Os preços no mercado físico de petróleo são também pressionados para baixo por conta desse específico movimento dos contratos futuros. As perdas dos operadores dos negócios do petróleo tendem a repercutir negativamente em outras áreas, dado o imbricamento dos mercados financeiros, a exemplo do principal mercado contratos futuros de petróleo no mundo, o WTI. Toda a cadeia de óleo e gás recolhe estilhaços do colapso de preços, a exemplo da paralisação de frotas de perfuração para as buscas de exploração nos Estados Unidos. As principais empresas de estocagem de petróleo praticamente já não têm mais espaço para armazenar o produto. Em pouco mais de um mês, até meados de abril, os estoques aumentaram em 48% em um dos mais importantes conglomerados de estocagem de petróleo dos Estados Unidos. Estamos na época dos ineditismos: pela primeira vez, as estocagens gigantescas em Cushing, Oklahoma, esgotarão sua capacidade de armazenagem de petróleo no final de maio, conforme o atual ritmo assombroso de estocagem diária. Assim, é preciso se desfazer do produto. Para complicar ainda mais o quadro, os bancos já começam a recusar crédito para operadores dos mercados de petróleo.

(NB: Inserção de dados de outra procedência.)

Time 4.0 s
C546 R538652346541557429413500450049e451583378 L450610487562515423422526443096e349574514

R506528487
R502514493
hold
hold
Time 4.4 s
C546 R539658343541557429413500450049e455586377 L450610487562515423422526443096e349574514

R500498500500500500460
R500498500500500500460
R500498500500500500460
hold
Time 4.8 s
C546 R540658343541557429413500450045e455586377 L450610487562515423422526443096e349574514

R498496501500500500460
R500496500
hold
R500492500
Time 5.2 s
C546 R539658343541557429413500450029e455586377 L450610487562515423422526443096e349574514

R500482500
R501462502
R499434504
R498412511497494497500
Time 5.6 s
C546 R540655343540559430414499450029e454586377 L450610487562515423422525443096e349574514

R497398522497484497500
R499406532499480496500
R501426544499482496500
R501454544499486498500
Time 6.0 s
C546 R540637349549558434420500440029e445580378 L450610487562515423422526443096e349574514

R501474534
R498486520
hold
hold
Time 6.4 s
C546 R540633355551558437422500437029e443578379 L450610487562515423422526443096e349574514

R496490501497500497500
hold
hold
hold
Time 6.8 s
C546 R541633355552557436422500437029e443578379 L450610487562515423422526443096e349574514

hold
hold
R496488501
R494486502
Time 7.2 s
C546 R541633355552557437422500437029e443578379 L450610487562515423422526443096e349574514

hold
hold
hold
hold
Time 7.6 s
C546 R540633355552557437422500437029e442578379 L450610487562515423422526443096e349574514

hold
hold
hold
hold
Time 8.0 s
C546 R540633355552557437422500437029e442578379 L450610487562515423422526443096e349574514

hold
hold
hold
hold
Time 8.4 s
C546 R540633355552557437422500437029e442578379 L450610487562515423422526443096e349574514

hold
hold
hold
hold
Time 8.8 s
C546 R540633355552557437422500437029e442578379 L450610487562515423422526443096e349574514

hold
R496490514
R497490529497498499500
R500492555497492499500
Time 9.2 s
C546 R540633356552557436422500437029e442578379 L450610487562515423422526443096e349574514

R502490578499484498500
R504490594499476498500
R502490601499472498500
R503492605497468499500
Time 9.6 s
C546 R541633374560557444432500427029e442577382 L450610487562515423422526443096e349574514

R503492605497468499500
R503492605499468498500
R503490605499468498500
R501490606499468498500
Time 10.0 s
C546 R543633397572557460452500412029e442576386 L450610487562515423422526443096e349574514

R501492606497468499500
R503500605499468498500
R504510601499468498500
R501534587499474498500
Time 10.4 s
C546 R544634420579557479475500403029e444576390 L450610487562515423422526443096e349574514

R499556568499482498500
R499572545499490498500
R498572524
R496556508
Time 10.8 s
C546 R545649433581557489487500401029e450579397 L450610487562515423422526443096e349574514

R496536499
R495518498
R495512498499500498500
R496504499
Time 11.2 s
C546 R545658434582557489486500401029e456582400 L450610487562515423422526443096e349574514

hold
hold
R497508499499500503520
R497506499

Os efeitos geopolíticos são evidentes e atingem os Estados Unidos e sobretudo os países mais dependentes das receitas do petróleo como a Rússia, Arábia Saudita, Irã, Venezuela, Iraque. Os mais fragilizados, como a Venezuela, sob permanente cerco político estadunidense, tendem a enfrentar maiores dificuldades. O Brasil, que já vinha com problemas em sua balança comercial, perde receita com a queda de preços das exportações de óleo cru, o que pode aumentar as pressões para novas rodadas de desvalorização cambial do real. Evidentemente, a China, nesse específico âmbito do petróleo, aparece como o maior beneficiário dessa superoferta da commoditie, considerando a posição chinesa de maior importador no mundo. Esse é mais um ponto de apoio estratégico para a China prosseguir sua ascensão econômica para o posto de principal superpotência do século XXI, apesar da nova guerra fria empreendida pelos Estados Unidos.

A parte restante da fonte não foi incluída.